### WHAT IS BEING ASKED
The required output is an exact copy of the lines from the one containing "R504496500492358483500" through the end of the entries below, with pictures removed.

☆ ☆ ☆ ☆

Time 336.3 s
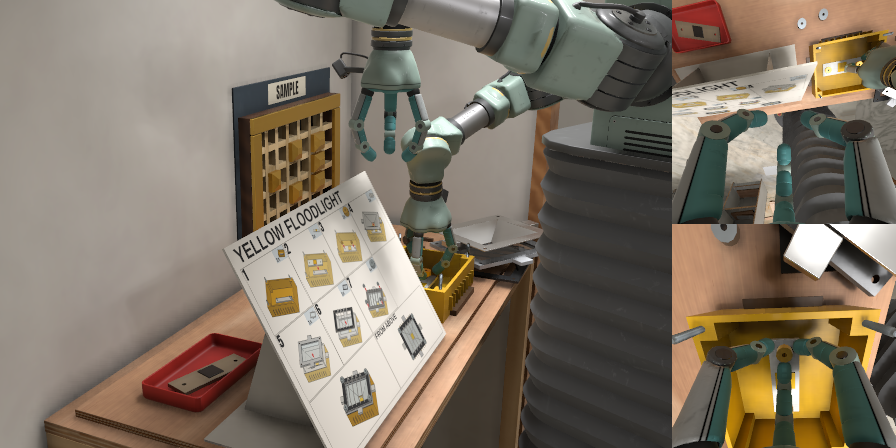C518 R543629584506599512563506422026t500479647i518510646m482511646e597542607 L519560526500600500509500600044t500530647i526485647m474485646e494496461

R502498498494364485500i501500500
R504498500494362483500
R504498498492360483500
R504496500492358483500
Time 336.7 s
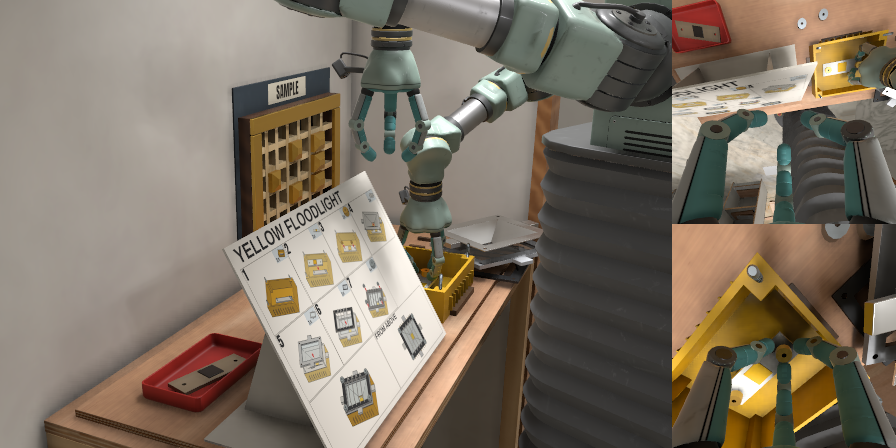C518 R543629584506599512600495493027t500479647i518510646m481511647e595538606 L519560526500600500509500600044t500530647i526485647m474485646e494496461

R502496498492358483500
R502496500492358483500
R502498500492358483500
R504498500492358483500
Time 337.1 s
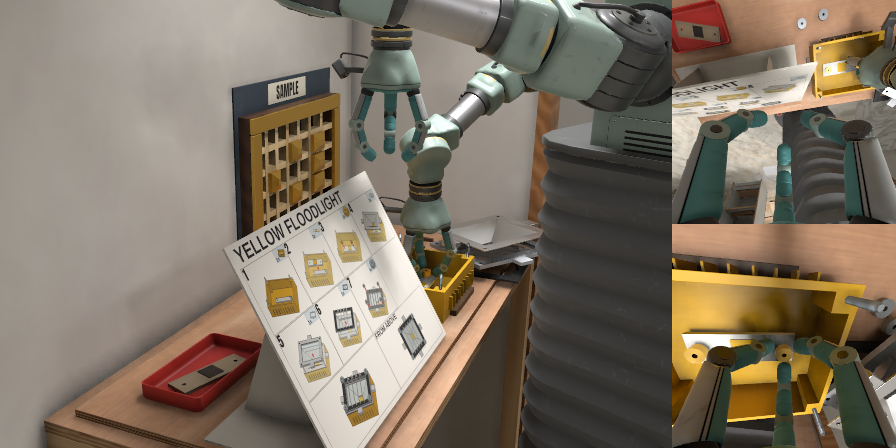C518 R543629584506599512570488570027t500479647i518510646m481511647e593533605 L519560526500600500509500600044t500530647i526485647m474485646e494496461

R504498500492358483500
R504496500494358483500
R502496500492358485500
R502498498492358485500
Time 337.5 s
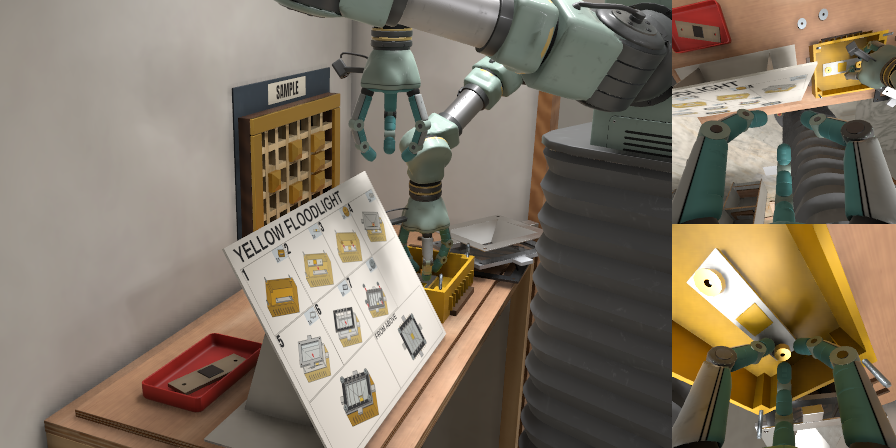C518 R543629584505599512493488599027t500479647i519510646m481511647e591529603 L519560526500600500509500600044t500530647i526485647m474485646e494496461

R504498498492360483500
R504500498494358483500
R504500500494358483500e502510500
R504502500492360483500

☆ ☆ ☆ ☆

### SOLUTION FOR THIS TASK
R504496500492358483500
Time 336.7 s
C518 R543629584506599512600495493027t500479647i518510646m481511647e595538606 L519560526500600500509500600044t500530647i526485647m474485646e494496461

R502496498492358483500
R502496500492358483500
R502498500492358483500
R504498500492358483500
Time 337.1 s
C518 R543629584506599512570488570027t500479647i518510646m481511647e593533605 L519560526500600500509500600044t500530647i526485647m474485646e494496461

R504498500492358483500
R504496500494358483500
R502496500492358485500
R502498498492358485500
Time 337.5 s
C518 R543629584505599512493488599027t500479647i519510646m481511647e591529603 L519560526500600500509500600044t500530647i526485647m474485646e494496461

R504498498492360483500
R504500498494358483500
R504500500494358483500e502510500
R504502500492360483500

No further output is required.